The resulting growth in inequality caused political turmoil that shook the foundations of the republic.

Eventually, the Roman Republic gave way to a series of dictatorships, starting with Octavian (Augustus) in 27 BCE.

This history is fascinating in its own right, and we can see some parallels with certain countries in the modern world.

Many recent political debates revolve around inequality.

Many economic policies, from taxation to the welfare state, are aimed at addressing inequality.

### 5.1.2. Measurement#

One problem with these debates is that inequality is often poorly defined.

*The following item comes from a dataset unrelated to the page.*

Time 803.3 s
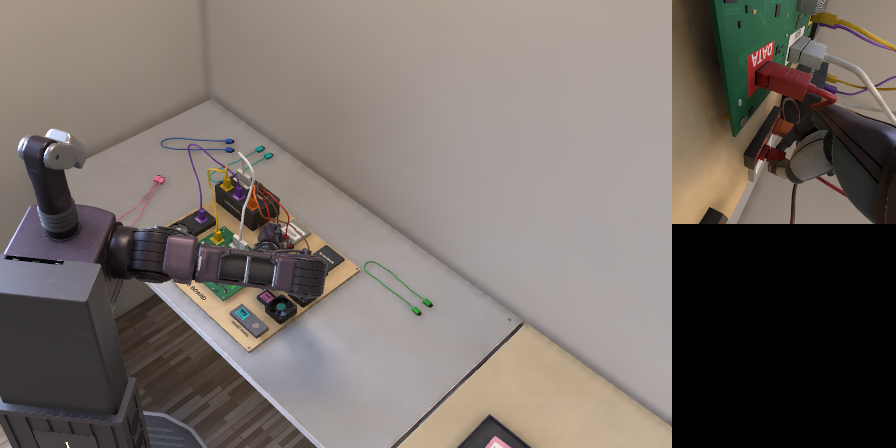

Moreover, debates on inequality are often tied to political beliefs.

This is dangerous for economists because allowing political beliefs to shape our findings reduces objectivity.

To bring a truly scientific perspective to the topic of inequality we must start with careful definitions.

In this lecture we discuss standard measures of inequality used in economic research.

For each of these measures, we will look at both simulated and real data.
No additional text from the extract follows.